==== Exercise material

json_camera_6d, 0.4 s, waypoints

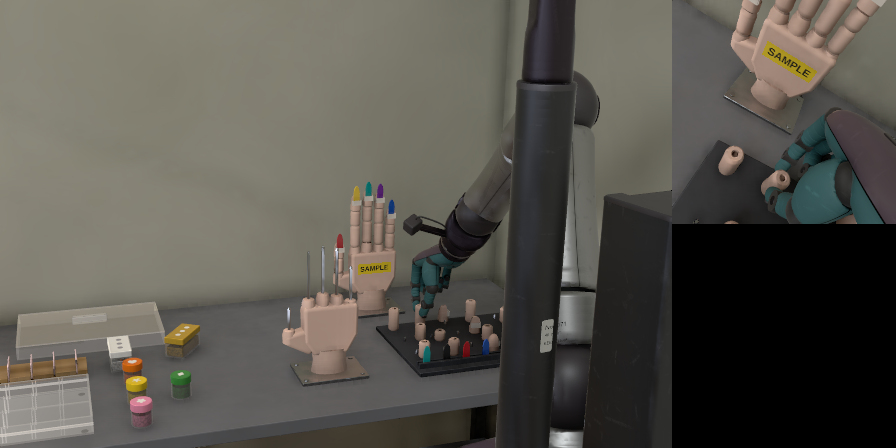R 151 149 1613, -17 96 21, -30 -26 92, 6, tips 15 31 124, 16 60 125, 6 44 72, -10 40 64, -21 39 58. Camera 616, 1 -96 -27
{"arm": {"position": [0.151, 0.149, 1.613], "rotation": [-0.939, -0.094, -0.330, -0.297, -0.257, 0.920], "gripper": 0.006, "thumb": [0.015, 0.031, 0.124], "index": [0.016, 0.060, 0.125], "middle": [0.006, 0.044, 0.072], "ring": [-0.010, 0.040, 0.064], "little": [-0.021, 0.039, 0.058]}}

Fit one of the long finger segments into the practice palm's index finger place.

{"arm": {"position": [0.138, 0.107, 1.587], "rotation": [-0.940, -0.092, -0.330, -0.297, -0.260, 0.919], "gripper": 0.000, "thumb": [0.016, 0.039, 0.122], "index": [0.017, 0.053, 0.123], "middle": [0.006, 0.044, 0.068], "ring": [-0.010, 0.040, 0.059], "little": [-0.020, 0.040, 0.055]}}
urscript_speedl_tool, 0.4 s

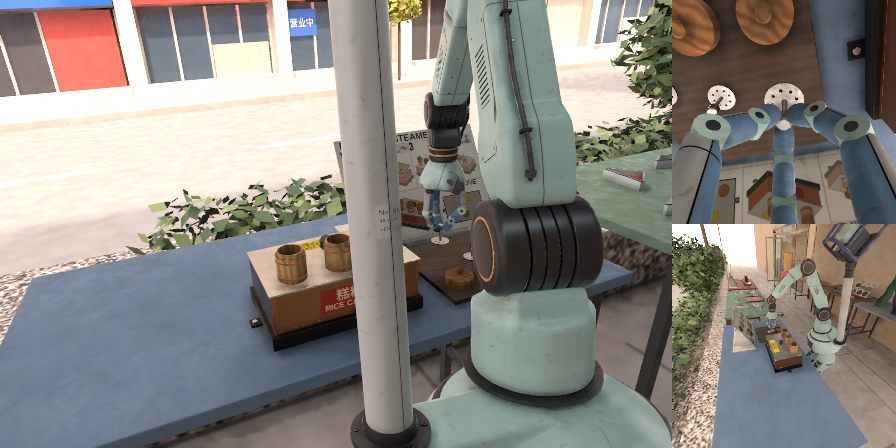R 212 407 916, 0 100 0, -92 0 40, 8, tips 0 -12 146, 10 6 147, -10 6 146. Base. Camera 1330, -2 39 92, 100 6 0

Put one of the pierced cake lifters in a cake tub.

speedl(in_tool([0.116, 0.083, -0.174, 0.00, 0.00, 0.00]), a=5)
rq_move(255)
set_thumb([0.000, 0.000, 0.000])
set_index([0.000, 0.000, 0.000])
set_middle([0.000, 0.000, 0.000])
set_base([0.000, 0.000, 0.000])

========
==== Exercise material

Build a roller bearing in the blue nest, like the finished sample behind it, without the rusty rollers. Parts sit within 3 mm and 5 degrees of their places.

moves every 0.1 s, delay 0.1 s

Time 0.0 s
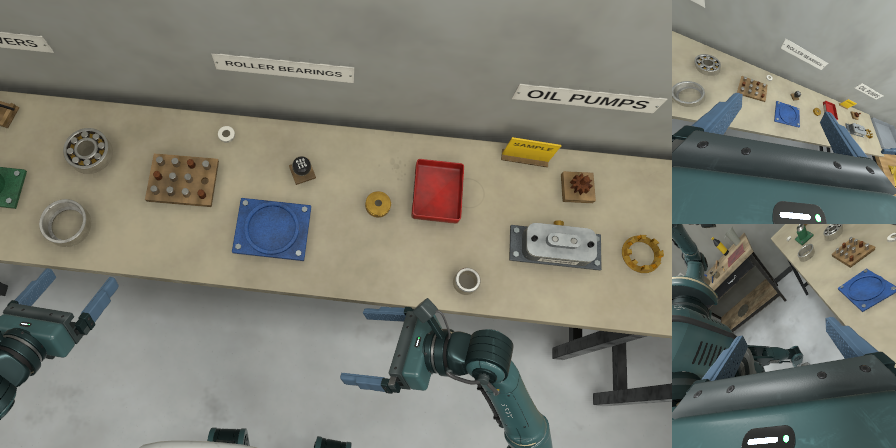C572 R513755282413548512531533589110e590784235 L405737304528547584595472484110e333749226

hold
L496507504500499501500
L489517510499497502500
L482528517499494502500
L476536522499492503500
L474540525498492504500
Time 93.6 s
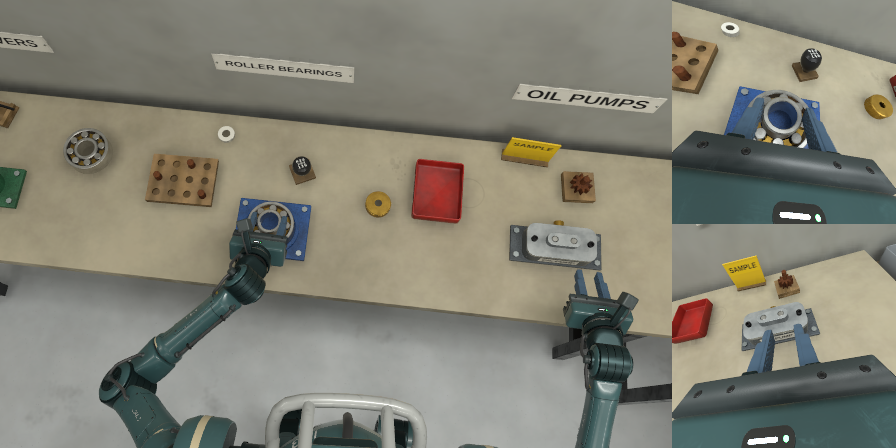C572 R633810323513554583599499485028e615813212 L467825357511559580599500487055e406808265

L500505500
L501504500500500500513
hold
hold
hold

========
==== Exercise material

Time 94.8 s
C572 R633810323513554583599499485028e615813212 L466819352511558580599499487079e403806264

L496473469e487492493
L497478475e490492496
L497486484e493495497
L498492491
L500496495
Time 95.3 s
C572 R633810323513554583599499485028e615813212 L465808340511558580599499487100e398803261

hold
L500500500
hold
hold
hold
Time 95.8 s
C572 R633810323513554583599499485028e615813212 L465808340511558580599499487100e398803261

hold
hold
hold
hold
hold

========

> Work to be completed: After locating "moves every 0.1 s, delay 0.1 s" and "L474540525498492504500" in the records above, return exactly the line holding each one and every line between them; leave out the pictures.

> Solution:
moves every 0.1 s, delay 0.1 s

Time 0.0 s
C572 R513755282413548512531533589110e590784235 L405737304528547584595472484110e333749226

hold
L496507504500499501500
L489517510499497502500
L482528517499494502500
L476536522499492503500
L474540525498492504500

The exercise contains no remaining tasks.